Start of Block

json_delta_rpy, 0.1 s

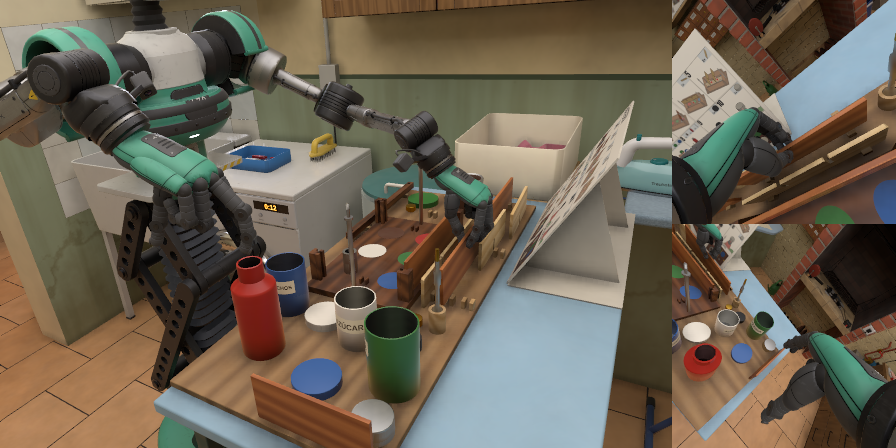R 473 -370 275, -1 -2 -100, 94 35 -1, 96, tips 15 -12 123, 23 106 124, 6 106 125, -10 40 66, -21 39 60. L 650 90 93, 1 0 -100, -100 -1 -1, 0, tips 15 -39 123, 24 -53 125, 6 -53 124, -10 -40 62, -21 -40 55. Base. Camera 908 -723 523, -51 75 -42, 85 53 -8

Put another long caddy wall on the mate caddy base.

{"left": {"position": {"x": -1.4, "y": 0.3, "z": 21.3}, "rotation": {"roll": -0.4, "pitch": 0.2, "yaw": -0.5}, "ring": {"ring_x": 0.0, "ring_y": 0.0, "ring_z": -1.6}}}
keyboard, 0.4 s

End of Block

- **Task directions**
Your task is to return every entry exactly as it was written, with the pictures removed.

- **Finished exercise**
json_delta_rpy, 0.1 s

R 473 -370 275, -1 -2 -100, 94 35 -1, 96, tips 15 -12 123, 23 106 124, 6 106 125, -10 40 66, -21 39 60. L 650 90 93, 1 0 -100, -100 -1 -1, 0, tips 15 -39 123, 24 -53 125, 6 -53 124, -10 -40 62, -21 -40 55. Base. Camera 908 -723 523, -51 75 -42, 85 53 -8

Put another long caddy wall on the mate caddy base.

{"left": {"position": {"x": -1.4, "y": 0.3, "z": 21.3}, "rotation": {"roll": -0.4, "pitch": 0.2, "yaw": -0.5}, "ring": {"ring_x": 0.0, "ring_y": 0.0, "ring_z": -1.6}}}
keyboard, 0.4 s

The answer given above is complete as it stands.